Talking Point: Aspirin is Not Needed
The ARIES-HM3 trial randomized more than 600 patients to aspirin (100 mg/d) vs placebo with vitamin-K antagonist therapy across 51 centers in 9 countries. The composite primary end point, assessed for noninferiority (−10% margin) of placebo, was survival free of a major nonsurgical (>14 days after implant) hemocompatibility-related adverse events (including stroke, pump thrombosis, major bleeding, or arterial peripheral thromboembolism) at 12 months.
More patients were alive and free of hemocompatibility events at 12 months in the placebo group (68%) vs those taking aspirin (74%). Aspirin avoidance was associated with reduced nonsurgical bleeding events (relative risk, 0.66 [95% confidence limit, 0.51-0.85]; P=.002) with no increase in stroke or other thromboembolic events. Multiple different subgroup analysis failed to identify a patient subtype who benefited from aspirin therapy.
Talking Point: The End of an Era
The inclusion of aspirin with a vitamin-K antagonist was completed empiric and was likely based on favorable data from mechanical prosthetic heart valves. The original LVADs operated using pulsatile flow, but once the technology evolved to continuous flow, the risk of mucosal hemorrhage drastically increased.

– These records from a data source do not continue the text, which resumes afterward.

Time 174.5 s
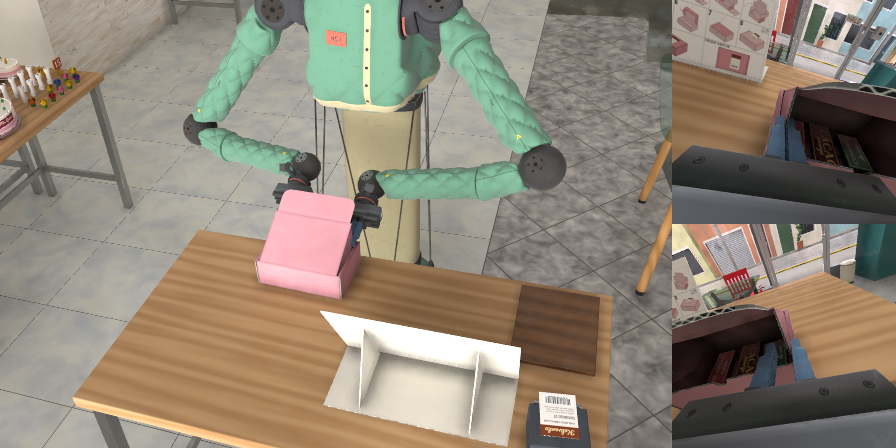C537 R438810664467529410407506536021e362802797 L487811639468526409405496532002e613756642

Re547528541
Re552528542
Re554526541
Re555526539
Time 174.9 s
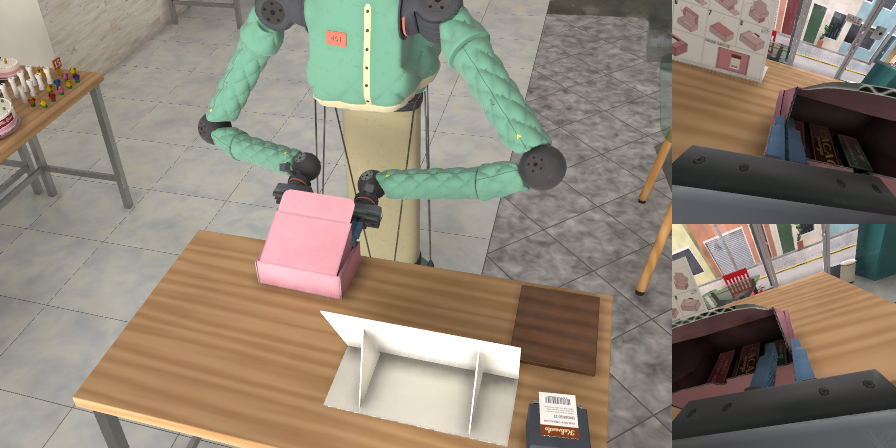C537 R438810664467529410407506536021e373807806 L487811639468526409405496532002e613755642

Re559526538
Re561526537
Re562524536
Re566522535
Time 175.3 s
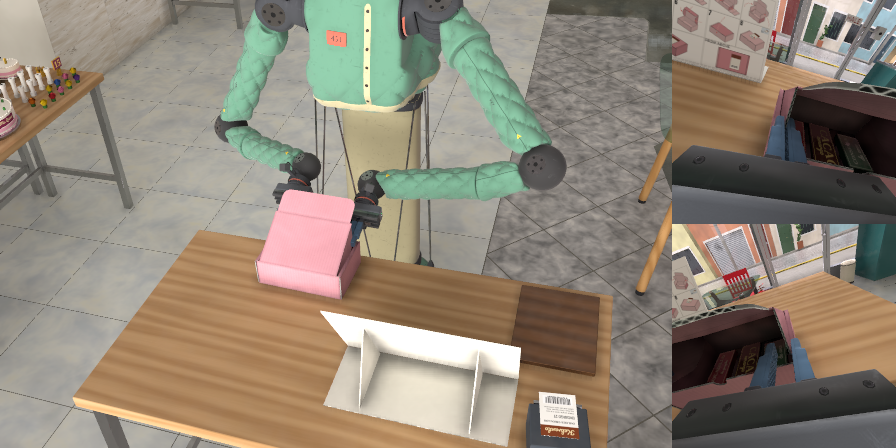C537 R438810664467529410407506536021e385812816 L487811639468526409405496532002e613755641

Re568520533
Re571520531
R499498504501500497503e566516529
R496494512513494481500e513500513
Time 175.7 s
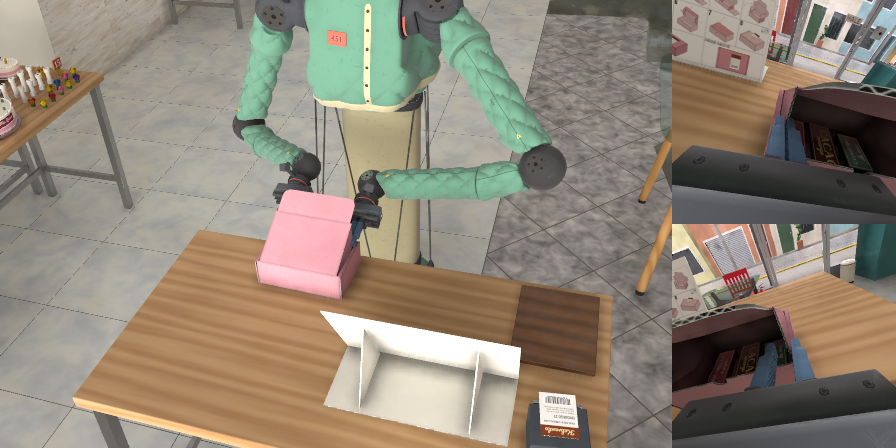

In order to mitigate this risk, clinicians start to omit aspirin from their thromboprophylactic regimens. After publication of several positive case series, the ARIES-HM3 trial was designed to rigorously test the hypothesis that aspirin could be safely dropped.
With these results now published, we can safely transition contemporary LVAD recipients to monotherapy with a vitamin-k antagonist.